Такая идея в подобных обстоятельствах как-то не вдохновляла. И все-таки англичанин, по-видимому, счел за лучшее принять участие в игре, поскольку он, привстав, холодно представил:
– Господин Вильсон, мой друг и помощник – господин Арсен Люпен.
Забавно было видеть, как удивился Вильсон. Вытаращенные глаза и широко раскрытый рот как бы делили надвое расплывшееся лицо, похожее на яблоко с лоснящейся, туго натянутой кожей, а вокруг – заросли взъерошенных волос и жесткие, торчащие, как трава, пучки бороды.
– Что это вы так оторопели, Вильсон, дело-то обычное, – усмехнулся издевательски Херлок Шолмс.
Вильсон забормотал:
– Почему вы его не схватите?
– А разве вы не заметили, Вильсон, этот джентльмен встал как раз в двух шагах от двери. Не успею я и пальцем пошевелить, как его и след простынет.
– Ну, разве в этом дело? – заметил Люпен и, обойдя вокруг стола, уселся с другой стороны, так что теперь между дверью и им оказался англичанин. Таким образом, он отдавал себя на милость Шолмса.
Вильсон взглянул на своего друга, как бы спрашивая разрешения оценить по достоинству подобную храбрость.
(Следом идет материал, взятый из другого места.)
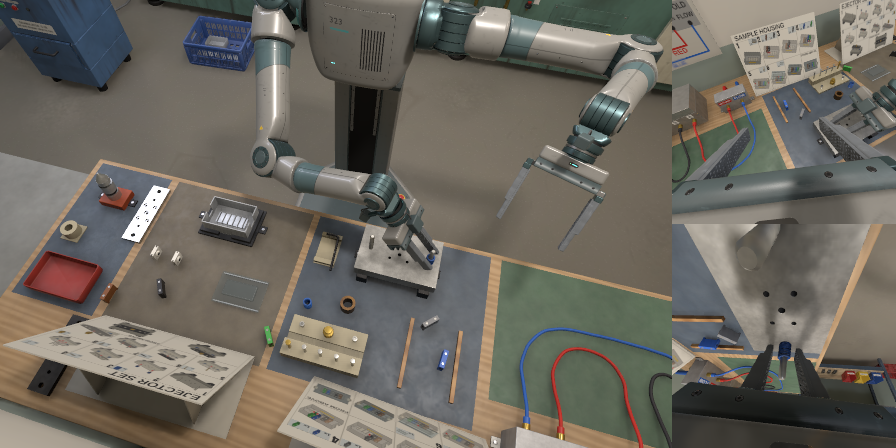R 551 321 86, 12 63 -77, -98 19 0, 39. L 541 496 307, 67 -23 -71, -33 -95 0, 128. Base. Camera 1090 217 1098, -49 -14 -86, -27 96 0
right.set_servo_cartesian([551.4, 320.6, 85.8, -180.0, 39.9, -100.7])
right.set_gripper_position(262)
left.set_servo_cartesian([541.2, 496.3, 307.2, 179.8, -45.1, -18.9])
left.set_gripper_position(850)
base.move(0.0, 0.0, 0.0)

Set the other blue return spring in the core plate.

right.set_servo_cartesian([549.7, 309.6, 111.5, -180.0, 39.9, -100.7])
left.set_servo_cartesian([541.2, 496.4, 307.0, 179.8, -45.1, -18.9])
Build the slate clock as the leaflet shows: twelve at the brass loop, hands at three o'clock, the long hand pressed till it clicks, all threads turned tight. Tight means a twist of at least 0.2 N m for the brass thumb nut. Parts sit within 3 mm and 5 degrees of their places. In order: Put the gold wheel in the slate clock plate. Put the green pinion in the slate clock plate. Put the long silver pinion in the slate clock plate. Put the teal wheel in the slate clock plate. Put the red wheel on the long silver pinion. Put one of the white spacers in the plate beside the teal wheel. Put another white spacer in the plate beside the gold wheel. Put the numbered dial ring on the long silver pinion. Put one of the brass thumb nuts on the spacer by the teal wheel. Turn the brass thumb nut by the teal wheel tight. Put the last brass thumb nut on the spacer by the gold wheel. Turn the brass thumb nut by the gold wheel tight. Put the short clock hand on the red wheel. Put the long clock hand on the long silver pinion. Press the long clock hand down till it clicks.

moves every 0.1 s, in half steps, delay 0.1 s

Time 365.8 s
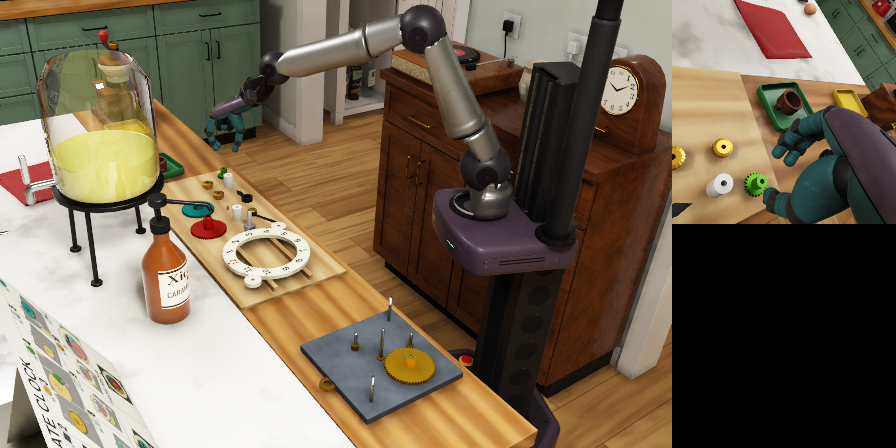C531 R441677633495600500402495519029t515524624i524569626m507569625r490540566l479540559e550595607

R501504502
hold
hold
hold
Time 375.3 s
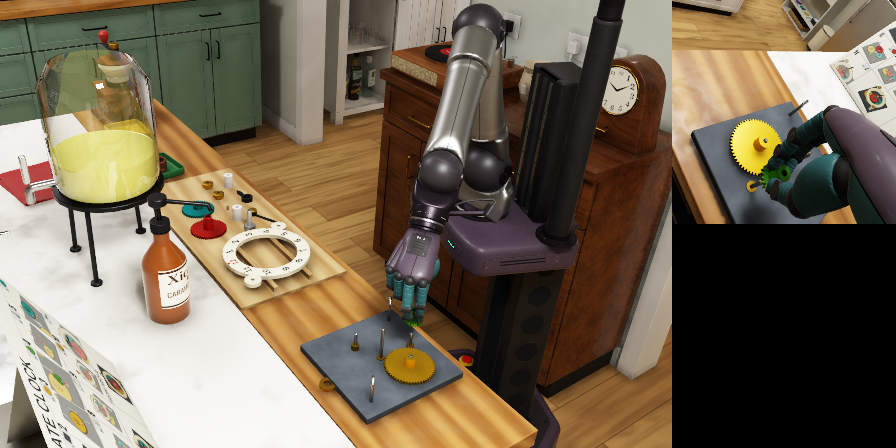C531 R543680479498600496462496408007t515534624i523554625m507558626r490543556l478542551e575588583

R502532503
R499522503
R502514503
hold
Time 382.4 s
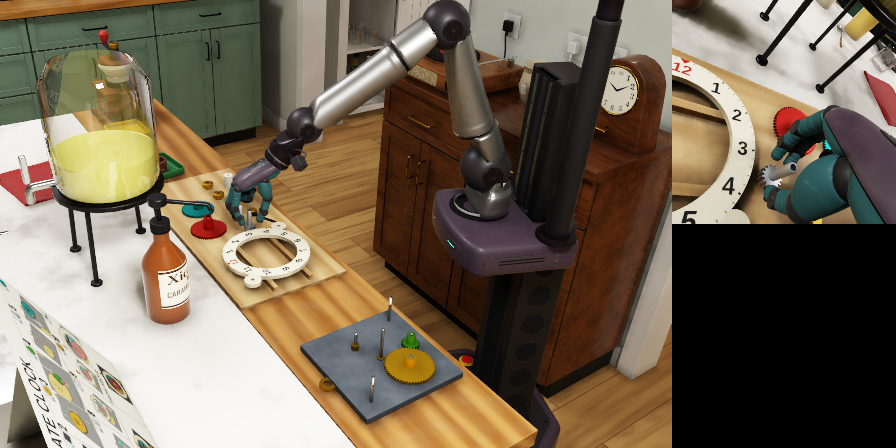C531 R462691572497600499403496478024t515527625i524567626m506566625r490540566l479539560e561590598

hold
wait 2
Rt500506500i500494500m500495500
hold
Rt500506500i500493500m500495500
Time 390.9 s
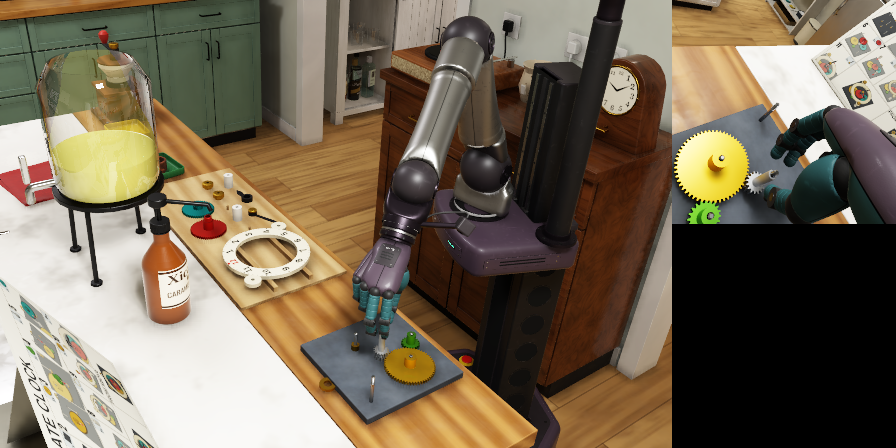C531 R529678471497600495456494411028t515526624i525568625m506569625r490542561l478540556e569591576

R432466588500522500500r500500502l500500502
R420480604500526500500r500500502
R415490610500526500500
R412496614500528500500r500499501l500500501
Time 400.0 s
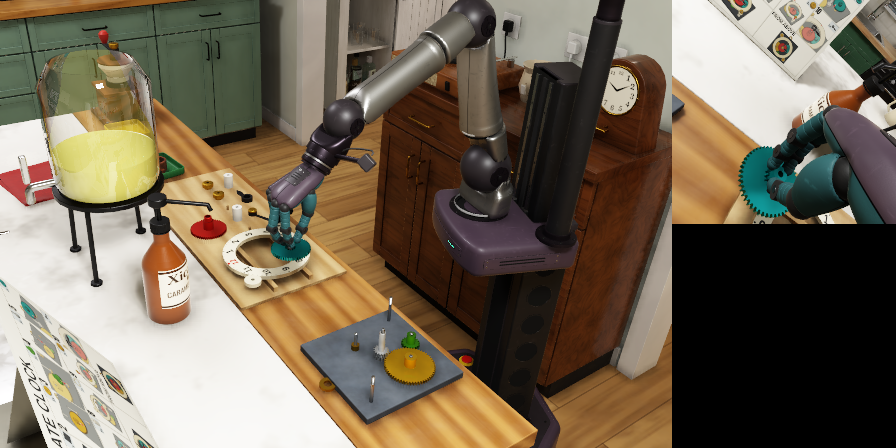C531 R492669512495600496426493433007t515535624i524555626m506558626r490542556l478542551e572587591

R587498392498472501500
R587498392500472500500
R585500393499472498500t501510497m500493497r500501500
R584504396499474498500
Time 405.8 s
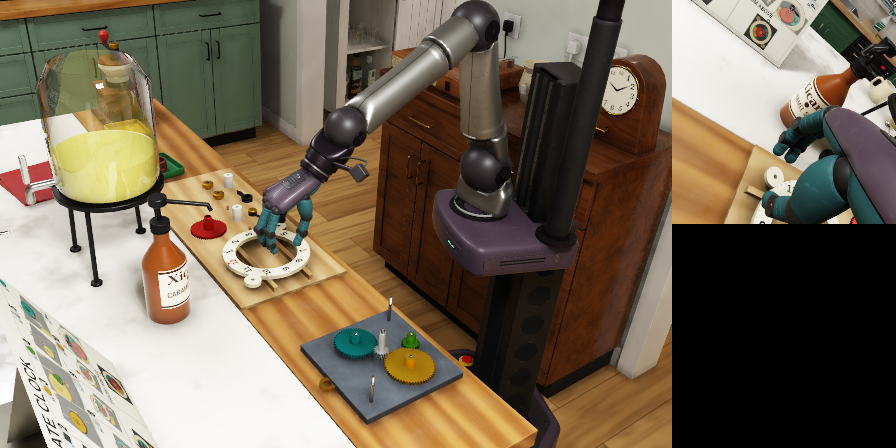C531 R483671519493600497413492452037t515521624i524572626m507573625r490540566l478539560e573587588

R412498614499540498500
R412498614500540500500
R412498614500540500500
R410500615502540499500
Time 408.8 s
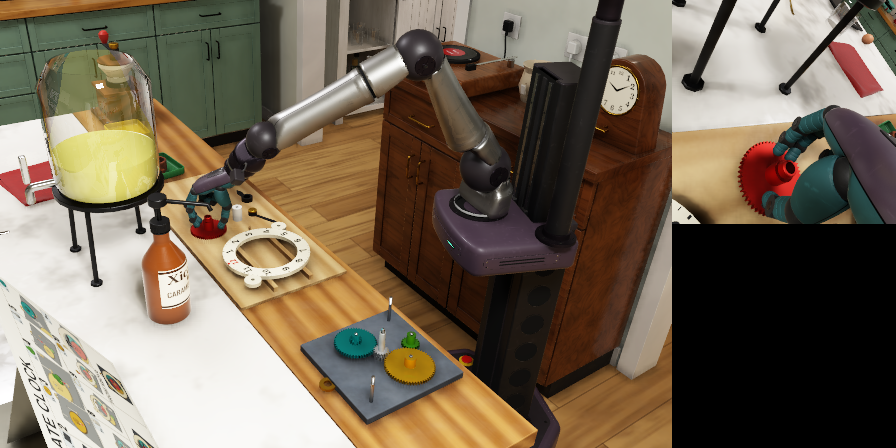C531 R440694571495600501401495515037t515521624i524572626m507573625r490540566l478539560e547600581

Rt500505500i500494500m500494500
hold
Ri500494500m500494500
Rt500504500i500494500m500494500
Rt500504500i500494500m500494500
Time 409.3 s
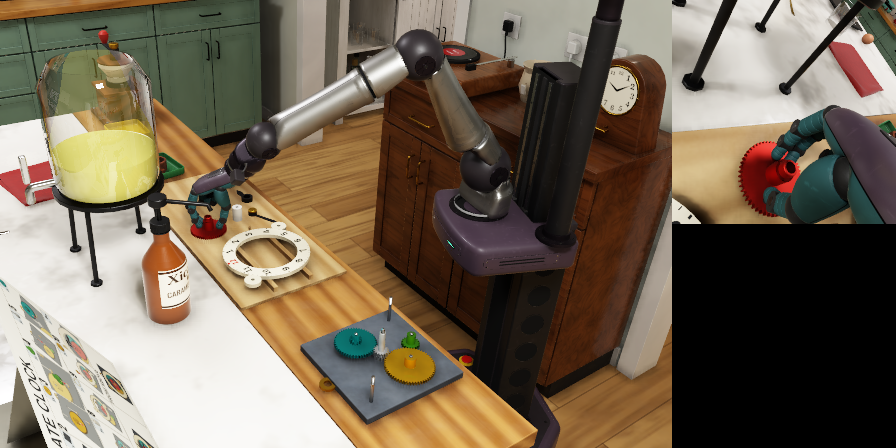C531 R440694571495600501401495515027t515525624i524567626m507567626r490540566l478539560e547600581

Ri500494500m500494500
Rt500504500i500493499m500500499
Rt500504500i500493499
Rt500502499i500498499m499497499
Но тот оставался невозмутимым. А спустя мгновение крикнул:
– Официант!
Тот подбежал.
– Два стакана содовой, пива и виски, – заказал Шолмс.
Итак, перемирие… пока. И вскоре мы уже все четверо спокойно беседовали, сидя за столом.
Херлок Шолмс казался одним из тех людей, которых встречаешь на улицах каждый день. На вид ему было лет пятьдесят, и он ничем не отличался от обычных обывателей, проводящих свои дни за конторками, листая бухгалтерские книги. Шолмс был бы точно таким, как все честные лондонцы, с такими же рыжеватыми бакенбардами, бритым подбородком, тяжеловатой наружностью, если бы не необыкновенно острый, живой и проницательный взгляд.
Ведь недаром он звался Херлок Шолмс, это имя означало для нас некий феномен интуиции, наблюдательности, проницательности и изобретательности. Как будто природа шутки ради объединила два самых необыкновенных типа полицейского, которые когда-либо создавало человеческое воображение: Дюпена Эдгара По и Лекока Габорио и создала по своему вкусу третий, еще более необычный, ну просто нереальный. Когда слышишь о подвигах, принесших ему мировую известность, невольно задаешься вопросом, есть ли он на самом деле, этот Херлок Шолмс, не легендарный ли это персонаж, во плоти и крови сошедший со страниц книги какого-нибудь знаменитого романиста, ну, например, такого, как Конан Дойл.
Сразу же, как только Люпен задал вопрос о том, сколько он собирается здесь пробыть, Шолмс повернул беседу в нужное ему русло.
– Срок моего пребывания здесь зависит от вас, господин Люпен.
– О, – рассмеялся тот, – если бы это зависело от меня, я попросил бы вас сегодня же вечером сесть на пароход.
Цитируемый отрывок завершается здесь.